Fuck ICE, obviously, but also fuck every politician who puts even a single dollar in these thugs’ pockets, or who acts like “better training” will fix it, or who settles for anything less than the total dismantling of ICE — which is, of course, an organization that’s younger than the concept reality TV. We were fine before ICE existed, and we will be much better off after ICE is gone. These soulless men and women are masked, but they’ve exposed the rot at the heart of our country, and none of us should settle until ICE no longer exists, and the many, many people who enabled these horrors have been punished for their crimes against humanity. We have to believe that they will lose this fight, because they will.
Flesh, by David Szalay (2025) — hardcover
Flesh has to be one of the most controversial books of last year — it won the Booker Prize, but everyone in my life I know who has read it hated it (including a handful of you reading this right now, I know for a fact!). So I’m here to say that I liked it, and I’m ready to fight you about it.
The book tells the story of one Hungarian man’s life, told through radically spare prose, with a limited view into the interiority of our protagonist. István, at first glance, appears to be a passive participant in his own life — he mostly says, “Okay,” and lights cigarettes. “It’s like he’s waiting for something else to find him. Or not even that. He isn’t really thinking about the future at all,” Szalay writes, and that’s exactly the point. Somehow, by the end of the novel, I genuinely felt like I had gotten to know István, this mostly silent, lonely man. He’s incredibly frustrating, but this is what straight men are like. Have you ever tried to talk to a straight man, or to access his inner feelings? I don’t recommend it!

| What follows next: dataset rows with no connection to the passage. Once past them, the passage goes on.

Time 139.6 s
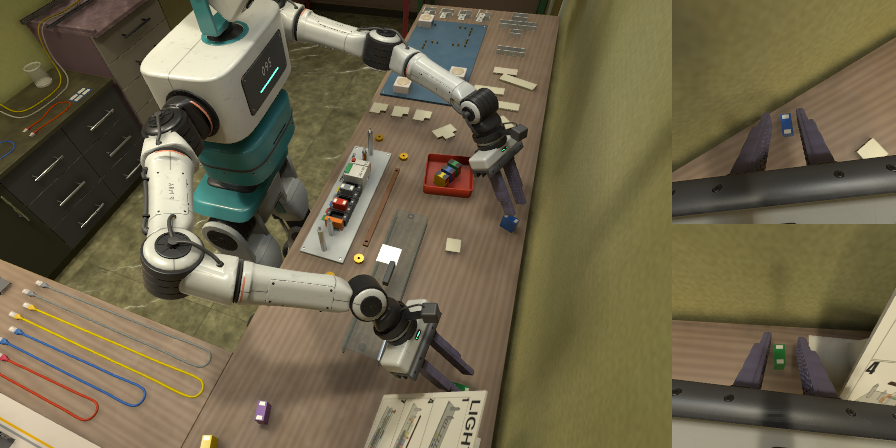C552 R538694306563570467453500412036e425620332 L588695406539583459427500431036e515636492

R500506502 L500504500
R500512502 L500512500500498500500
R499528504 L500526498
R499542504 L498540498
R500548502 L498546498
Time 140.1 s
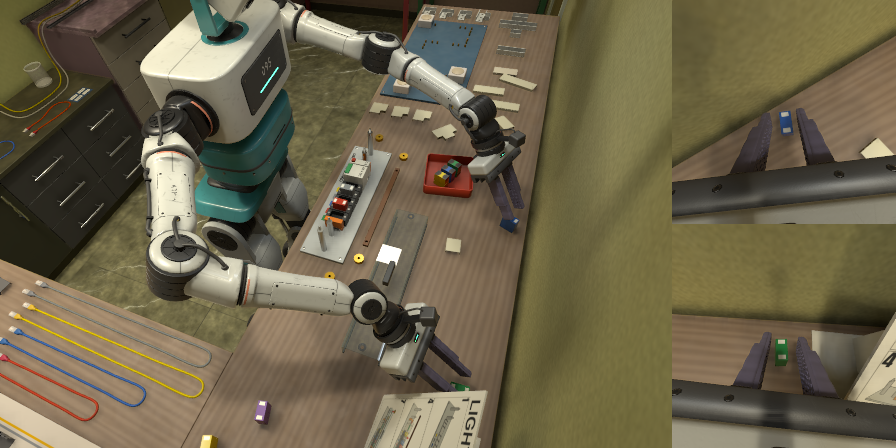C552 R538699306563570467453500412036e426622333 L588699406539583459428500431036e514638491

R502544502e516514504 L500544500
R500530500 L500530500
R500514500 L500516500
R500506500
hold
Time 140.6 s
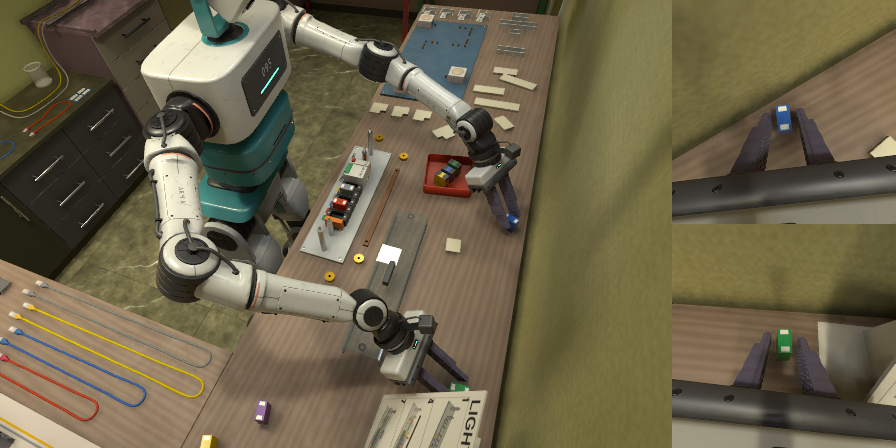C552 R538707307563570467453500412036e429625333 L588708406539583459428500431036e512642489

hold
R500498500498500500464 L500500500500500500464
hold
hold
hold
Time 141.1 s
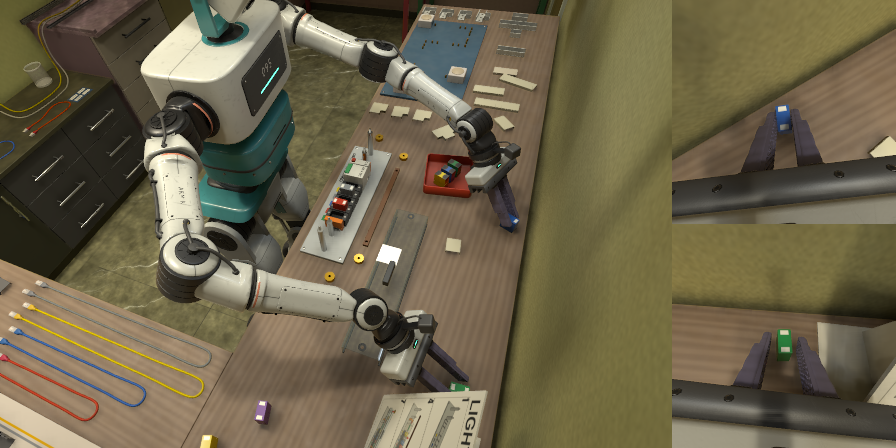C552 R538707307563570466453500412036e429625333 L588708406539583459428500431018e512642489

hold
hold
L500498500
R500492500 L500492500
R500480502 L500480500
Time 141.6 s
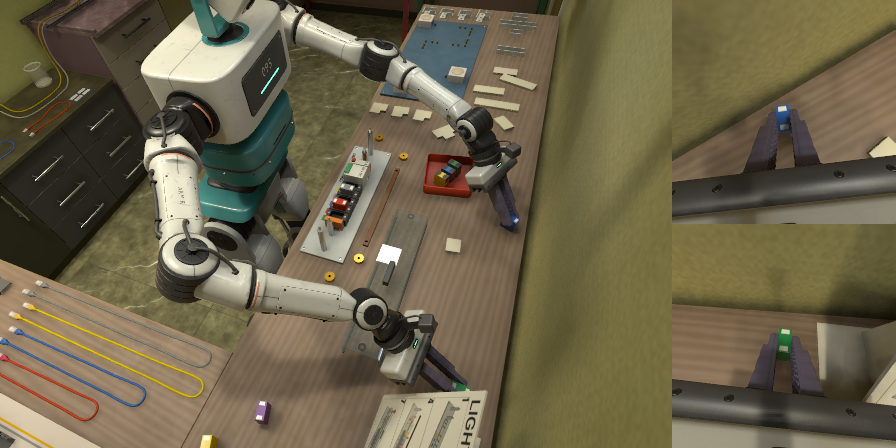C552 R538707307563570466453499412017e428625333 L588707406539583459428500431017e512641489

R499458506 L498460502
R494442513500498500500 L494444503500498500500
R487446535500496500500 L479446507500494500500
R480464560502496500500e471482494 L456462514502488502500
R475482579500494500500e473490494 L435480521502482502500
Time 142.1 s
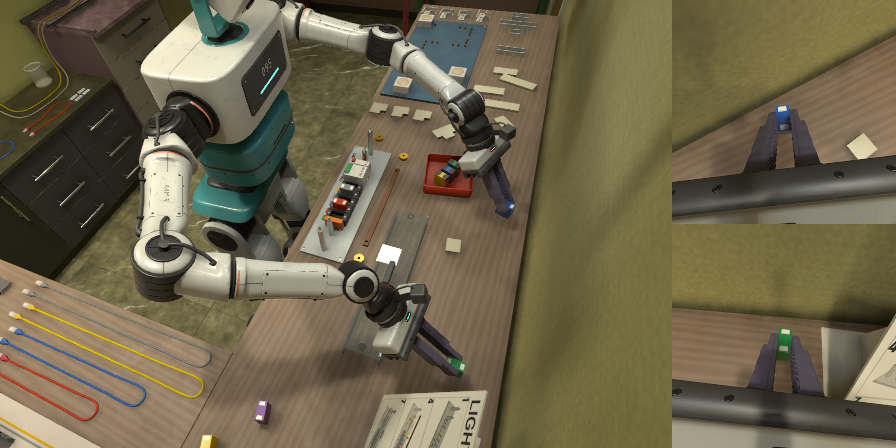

I think a lot of the frustration people have with the book is that they’re frustrated with István, which tells me he was a successfully drawn character. You’re annoyed with István, you want to shake him to speak up, to tell you what he’s feeling, which means you’re reacting to him as if he’s a real person. He’s not just a character in a book, he’s a real guy you just want to stop being so fucking thick. By the end of the book, I felt like I had, somehow, gotten close to István, despite the sheer amount of blank space on the pages, the one-word sentences and the endless okays. It felt like a magic trick, the creation of interiority via the seeming absence of it. So I understand why so many of you hated this book, but, I’m sorry, I’m on István’s side.